Concrètement, l’audience se déroule de la manière suivante : le juge d’instruction fait un rapport oral de son enquête, la partie civile et/ou son avocat plaident, le procureur du Roi développe son réquisitoire écrit et enfin l’inculpé et/ou son avocat avancent leurs arguments de défense.

6. La chambre du conseil rend, ensuite, une ordonnance motivée qui déterminera le sort à réserver à l’inculpé : sauf si elle ordonne des devoirs complémentaires, elle peut soit prononcer un non-lieu, soit renvoyer l’inculpé devant le tribunal correctionnel.

Dans ces trois cas, l’ordonnance de la chambre du conseil clôt l’instruction et a pour effet de dessaisir le juge d’instruction.

Exceptionnellement, la chambre du conseil peut rendre une ordonnance en tant que juridiction de jugement. Elle a, alors, le pouvoir de statuer sur le fond de l’affaire et sur la culpabilité de l’inculpé : elle peut ainsi ordonner l’internement de l’inculpé ou la suspension du prononcé de la condamnation .

La procédure à huis clos

7. L’audience de la chambre du conseil se tient à huis clos et la décision de
la chambre du conseil n’est, sauf exceptions, pas prononcée en audience publique.

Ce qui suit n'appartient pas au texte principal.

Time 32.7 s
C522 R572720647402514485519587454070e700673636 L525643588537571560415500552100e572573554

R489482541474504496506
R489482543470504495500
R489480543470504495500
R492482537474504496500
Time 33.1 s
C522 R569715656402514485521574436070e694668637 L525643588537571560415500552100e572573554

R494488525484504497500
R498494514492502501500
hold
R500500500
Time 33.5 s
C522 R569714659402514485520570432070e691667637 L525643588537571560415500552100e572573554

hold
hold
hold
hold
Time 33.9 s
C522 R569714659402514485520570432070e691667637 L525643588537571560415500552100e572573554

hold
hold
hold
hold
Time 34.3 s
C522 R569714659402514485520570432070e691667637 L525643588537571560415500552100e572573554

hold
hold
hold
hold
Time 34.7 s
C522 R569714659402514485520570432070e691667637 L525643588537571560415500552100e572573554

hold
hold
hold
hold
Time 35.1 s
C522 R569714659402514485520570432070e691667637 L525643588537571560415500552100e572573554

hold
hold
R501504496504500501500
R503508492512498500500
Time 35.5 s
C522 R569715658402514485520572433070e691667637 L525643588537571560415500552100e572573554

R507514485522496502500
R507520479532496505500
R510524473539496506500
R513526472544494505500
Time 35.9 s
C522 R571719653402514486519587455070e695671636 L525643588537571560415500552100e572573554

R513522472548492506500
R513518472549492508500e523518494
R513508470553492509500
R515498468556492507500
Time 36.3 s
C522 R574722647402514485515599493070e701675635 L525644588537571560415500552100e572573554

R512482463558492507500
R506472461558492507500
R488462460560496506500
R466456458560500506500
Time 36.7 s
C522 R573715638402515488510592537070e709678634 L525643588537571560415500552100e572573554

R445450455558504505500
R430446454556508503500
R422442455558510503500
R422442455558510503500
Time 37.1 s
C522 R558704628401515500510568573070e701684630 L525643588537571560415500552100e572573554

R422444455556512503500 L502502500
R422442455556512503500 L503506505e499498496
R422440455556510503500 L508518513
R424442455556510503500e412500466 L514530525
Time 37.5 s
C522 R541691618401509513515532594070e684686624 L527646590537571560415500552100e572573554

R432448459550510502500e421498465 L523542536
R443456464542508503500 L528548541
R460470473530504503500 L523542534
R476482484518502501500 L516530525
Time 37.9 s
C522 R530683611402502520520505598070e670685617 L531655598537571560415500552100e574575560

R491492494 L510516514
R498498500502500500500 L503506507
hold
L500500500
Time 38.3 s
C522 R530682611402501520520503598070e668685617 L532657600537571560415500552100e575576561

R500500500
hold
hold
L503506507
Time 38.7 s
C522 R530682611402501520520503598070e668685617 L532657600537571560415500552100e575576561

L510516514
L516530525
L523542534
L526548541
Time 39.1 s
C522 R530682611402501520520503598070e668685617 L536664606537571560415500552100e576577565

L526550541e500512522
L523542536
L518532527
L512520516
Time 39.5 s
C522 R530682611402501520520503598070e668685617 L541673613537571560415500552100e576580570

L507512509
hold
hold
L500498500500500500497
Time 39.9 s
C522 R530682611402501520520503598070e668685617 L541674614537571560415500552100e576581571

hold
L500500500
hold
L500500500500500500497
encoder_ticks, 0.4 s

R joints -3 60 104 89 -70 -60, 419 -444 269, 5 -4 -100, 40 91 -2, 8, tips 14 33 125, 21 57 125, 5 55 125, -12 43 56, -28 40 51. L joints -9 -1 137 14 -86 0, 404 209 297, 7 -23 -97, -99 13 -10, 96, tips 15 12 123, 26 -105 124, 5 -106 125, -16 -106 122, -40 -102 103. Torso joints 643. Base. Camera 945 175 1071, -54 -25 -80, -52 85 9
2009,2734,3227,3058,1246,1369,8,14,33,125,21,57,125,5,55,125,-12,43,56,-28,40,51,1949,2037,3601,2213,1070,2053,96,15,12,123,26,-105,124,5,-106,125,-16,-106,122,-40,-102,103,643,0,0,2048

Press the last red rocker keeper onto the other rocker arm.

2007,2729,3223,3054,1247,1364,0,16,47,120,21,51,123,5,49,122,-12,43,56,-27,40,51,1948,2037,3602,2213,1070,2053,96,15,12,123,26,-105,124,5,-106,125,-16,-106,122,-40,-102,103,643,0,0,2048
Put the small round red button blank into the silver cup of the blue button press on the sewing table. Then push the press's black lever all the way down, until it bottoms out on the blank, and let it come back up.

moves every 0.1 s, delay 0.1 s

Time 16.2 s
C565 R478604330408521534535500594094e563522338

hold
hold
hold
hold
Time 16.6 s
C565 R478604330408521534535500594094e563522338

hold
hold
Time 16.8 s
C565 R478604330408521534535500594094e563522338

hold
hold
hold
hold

Ceci résulte du principe de base selon lequel l’instruction est secrète, principe qui est énoncé à l’article 57, § 1er, du Code d’instruction criminelle, qui régit les règles de procédure pénale.

Le secret de l’instruction a pour raison d’être le respect de la présomption d’innocence, de la vie privée et de la dignité des personnes.

Dès lors, les audiences de la chambre du conseil qui statuent sur le règlement de la procédure en fin d’instruction, que ce soit à la suite d’une constitution de partie civile ou à la suite d’une autre saisine du juge d’instruction (par exemple par le parquet), ne sont pas publiques car il est nécessaire de garantir et protéger, vis-à-vis des tiers et de l’opinion publique, la vie privée et la présomption d’innocence de la personne accusée par une partie civile.

Exceptions au huis-clos de la chambre du conseil

8. Par contre, lorsque la chambre du conseil statue en tant que juridiction de jugement, les débats sont à huis clos mais les décisions d’internement ou de suspension du prononcé sont prononcées en audience publique.

La suspension du prononcé ne pourra être accordée que si notamment l’inculpé rapporte la preuve que la publicité des débats devant le tribunal pourrait provoquer son déclassement socio-professionnel par exemple.

Conclusion

8. Selon l’article 6, § 2, de la Convention européenne des droits de l’homme, « Toute personne accusée d’une infraction est présumée innocente jusqu’à ce que sa culpabilité ait été légalement établie ».

Le principe du secret de l’instruction, qui s’illustre notamment avec la règle selon laquelle les règlements de procédure initiées par une constitution de partie civile, est l’une des applications du prescrit de l’article 6, § 2, de la Convention européenne des droits de l’homme : tout homme est présumé innocent, jusqu’à ce que le contraire soit prouvé. L’instruction et la décision de renvoyer ou de ne pas renvoyer une personne devant un tribunal sont donc secrètes.